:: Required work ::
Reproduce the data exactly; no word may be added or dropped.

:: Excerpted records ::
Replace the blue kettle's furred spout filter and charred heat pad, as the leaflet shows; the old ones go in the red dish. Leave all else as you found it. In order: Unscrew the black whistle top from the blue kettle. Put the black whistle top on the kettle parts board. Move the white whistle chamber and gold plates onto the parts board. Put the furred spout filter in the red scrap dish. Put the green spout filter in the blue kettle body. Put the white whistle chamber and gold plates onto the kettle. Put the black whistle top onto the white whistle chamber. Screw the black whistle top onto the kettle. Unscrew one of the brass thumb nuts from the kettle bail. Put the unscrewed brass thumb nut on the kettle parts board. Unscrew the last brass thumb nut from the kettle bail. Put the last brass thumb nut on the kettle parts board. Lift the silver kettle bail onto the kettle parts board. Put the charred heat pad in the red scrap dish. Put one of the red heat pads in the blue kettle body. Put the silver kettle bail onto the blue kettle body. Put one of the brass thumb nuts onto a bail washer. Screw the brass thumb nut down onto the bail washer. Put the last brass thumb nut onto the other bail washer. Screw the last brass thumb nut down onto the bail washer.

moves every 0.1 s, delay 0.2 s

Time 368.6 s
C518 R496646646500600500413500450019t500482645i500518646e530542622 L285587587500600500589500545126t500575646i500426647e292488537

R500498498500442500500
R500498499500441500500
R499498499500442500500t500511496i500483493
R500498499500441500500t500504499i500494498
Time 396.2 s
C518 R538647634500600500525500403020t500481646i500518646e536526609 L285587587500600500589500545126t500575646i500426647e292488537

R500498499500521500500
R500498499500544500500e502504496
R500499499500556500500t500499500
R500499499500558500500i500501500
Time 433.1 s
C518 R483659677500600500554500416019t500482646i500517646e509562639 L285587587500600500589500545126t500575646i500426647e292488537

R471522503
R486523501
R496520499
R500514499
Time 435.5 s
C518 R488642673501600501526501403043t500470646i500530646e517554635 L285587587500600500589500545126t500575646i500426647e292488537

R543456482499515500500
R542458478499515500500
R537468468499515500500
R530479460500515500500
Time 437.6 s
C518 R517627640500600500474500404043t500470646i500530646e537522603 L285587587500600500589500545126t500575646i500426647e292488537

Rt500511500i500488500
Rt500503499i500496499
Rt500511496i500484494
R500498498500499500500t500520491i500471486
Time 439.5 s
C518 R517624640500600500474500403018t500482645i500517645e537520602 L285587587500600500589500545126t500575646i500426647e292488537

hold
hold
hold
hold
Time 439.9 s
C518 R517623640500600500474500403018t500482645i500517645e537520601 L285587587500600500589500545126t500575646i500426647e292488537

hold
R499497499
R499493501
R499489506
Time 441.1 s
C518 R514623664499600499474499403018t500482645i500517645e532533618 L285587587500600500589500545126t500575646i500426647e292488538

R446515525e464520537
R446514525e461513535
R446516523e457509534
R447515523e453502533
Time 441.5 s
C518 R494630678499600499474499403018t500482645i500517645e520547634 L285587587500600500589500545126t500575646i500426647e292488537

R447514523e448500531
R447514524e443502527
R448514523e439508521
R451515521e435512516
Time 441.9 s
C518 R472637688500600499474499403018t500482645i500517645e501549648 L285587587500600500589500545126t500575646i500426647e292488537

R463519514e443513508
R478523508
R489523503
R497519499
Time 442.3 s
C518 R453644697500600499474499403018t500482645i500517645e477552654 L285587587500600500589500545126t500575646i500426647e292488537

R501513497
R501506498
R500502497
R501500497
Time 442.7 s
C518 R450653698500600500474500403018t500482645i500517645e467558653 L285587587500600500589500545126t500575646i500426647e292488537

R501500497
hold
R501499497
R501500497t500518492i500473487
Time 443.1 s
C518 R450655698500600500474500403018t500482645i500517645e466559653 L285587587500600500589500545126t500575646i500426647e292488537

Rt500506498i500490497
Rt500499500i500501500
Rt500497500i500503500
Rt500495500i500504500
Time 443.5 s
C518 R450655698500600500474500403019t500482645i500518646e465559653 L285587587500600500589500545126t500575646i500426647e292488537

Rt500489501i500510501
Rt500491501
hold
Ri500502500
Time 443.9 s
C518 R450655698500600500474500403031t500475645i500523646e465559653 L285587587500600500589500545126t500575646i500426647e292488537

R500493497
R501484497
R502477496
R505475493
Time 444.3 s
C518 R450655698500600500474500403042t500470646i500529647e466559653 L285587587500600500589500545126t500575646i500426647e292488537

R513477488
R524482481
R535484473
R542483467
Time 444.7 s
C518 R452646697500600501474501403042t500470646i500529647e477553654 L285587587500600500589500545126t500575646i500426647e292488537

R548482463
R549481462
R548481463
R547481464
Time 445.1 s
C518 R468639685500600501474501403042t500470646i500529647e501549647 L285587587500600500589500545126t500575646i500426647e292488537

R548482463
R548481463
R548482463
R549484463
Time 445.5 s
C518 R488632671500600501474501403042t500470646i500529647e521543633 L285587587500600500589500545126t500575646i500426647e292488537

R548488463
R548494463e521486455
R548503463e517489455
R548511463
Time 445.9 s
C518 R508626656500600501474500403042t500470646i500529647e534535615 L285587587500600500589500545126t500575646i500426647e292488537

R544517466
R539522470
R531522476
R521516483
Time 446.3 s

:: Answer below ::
Replace the blue kettle's furred spout filter and charred heat pad, as the leaflet shows; the old ones go in the red dish. Leave all else as you found it. In order: Unscrew the black whistle top from the blue kettle. Put the black whistle top on the kettle parts board. Move the white whistle chamber and gold plates onto the parts board. Put the furred spout filter in the red scrap dish. Put the green spout filter in the blue kettle body. Put the white whistle chamber and gold plates onto the kettle. Put the black whistle top onto the white whistle chamber. Screw the black whistle top onto the kettle. Unscrew one of the brass thumb nuts from the kettle bail. Put the unscrewed brass thumb nut on the kettle parts board. Unscrew the last brass thumb nut from the kettle bail. Put the last brass thumb nut on the kettle parts board. Lift the silver kettle bail onto the kettle parts board. Put the charred heat pad in the red scrap dish. Put one of the red heat pads in the blue kettle body. Put the silver kettle bail onto the blue kettle body. Put one of the brass thumb nuts onto a bail washer. Screw the brass thumb nut down onto the bail washer. Put the last brass thumb nut onto the other bail washer. Screw the last brass thumb nut down onto the bail washer.

moves every 0.1 s, delay 0.2 s

Time 368.6 s
C518 R496646646500600500413500450019t500482645i500518646e530542622 L285587587500600500589500545126t500575646i500426647e292488537

R500498498500442500500
R500498499500441500500
R499498499500442500500t500511496i500483493
R500498499500441500500t500504499i500494498
Time 396.2 s
C518 R538647634500600500525500403020t500481646i500518646e536526609 L285587587500600500589500545126t500575646i500426647e292488537

R500498499500521500500
R500498499500544500500e502504496
R500499499500556500500t500499500
R500499499500558500500i500501500
Time 433.1 s
C518 R483659677500600500554500416019t500482646i500517646e509562639 L285587587500600500589500545126t500575646i500426647e292488537

R471522503
R486523501
R496520499
R500514499
Time 435.5 s
C518 R488642673501600501526501403043t500470646i500530646e517554635 L285587587500600500589500545126t500575646i500426647e292488537

R543456482499515500500
R542458478499515500500
R537468468499515500500
R530479460500515500500
Time 437.6 s
C518 R517627640500600500474500404043t500470646i500530646e537522603 L285587587500600500589500545126t500575646i500426647e292488537

Rt500511500i500488500
Rt500503499i500496499
Rt500511496i500484494
R500498498500499500500t500520491i500471486
Time 439.5 s
C518 R517624640500600500474500403018t500482645i500517645e537520602 L285587587500600500589500545126t500575646i500426647e292488537

hold
hold
hold
hold
Time 439.9 s
C518 R517623640500600500474500403018t500482645i500517645e537520601 L285587587500600500589500545126t500575646i500426647e292488537

hold
R499497499
R499493501
R499489506
Time 441.1 s
C518 R514623664499600499474499403018t500482645i500517645e532533618 L285587587500600500589500545126t500575646i500426647e292488538

R446515525e464520537
R446514525e461513535
R446516523e457509534
R447515523e453502533
Time 441.5 s
C518 R494630678499600499474499403018t500482645i500517645e520547634 L285587587500600500589500545126t500575646i500426647e292488537

R447514523e448500531
R447514524e443502527
R448514523e439508521
R451515521e435512516
Time 441.9 s
C518 R472637688500600499474499403018t500482645i500517645e501549648 L285587587500600500589500545126t500575646i500426647e292488537

R463519514e443513508
R478523508
R489523503
R497519499
Time 442.3 s
C518 R453644697500600499474499403018t500482645i500517645e477552654 L285587587500600500589500545126t500575646i500426647e292488537

R501513497
R501506498
R500502497
R501500497
Time 442.7 s
C518 R450653698500600500474500403018t500482645i500517645e467558653 L285587587500600500589500545126t500575646i500426647e292488537

R501500497
hold
R501499497
R501500497t500518492i500473487
Time 443.1 s
C518 R450655698500600500474500403018t500482645i500517645e466559653 L285587587500600500589500545126t500575646i500426647e292488537

Rt500506498i500490497
Rt500499500i500501500
Rt500497500i500503500
Rt500495500i500504500
Time 443.5 s
C518 R450655698500600500474500403019t500482645i500518646e465559653 L285587587500600500589500545126t500575646i500426647e292488537

Rt500489501i500510501
Rt500491501
hold
Ri500502500
Time 443.9 s
C518 R450655698500600500474500403031t500475645i500523646e465559653 L285587587500600500589500545126t500575646i500426647e292488537

R500493497
R501484497
R502477496
R505475493
Time 444.3 s
C518 R450655698500600500474500403042t500470646i500529647e466559653 L285587587500600500589500545126t500575646i500426647e292488537

R513477488
R524482481
R535484473
R542483467
Time 444.7 s
C518 R452646697500600501474501403042t500470646i500529647e477553654 L285587587500600500589500545126t500575646i500426647e292488537

R548482463
R549481462
R548481463
R547481464
Time 445.1 s
C518 R468639685500600501474501403042t500470646i500529647e501549647 L285587587500600500589500545126t500575646i500426647e292488537

R548482463
R548481463
R548482463
R549484463
Time 445.5 s
C518 R488632671500600501474501403042t500470646i500529647e521543633 L285587587500600500589500545126t500575646i500426647e292488537

R548488463
R548494463e521486455
R548503463e517489455
R548511463
Time 445.9 s
C518 R508626656500600501474500403042t500470646i500529647e534535615 L285587587500600500589500545126t500575646i500426647e292488537

R544517466
R539522470
R531522476
R521516483
Time 446.3 s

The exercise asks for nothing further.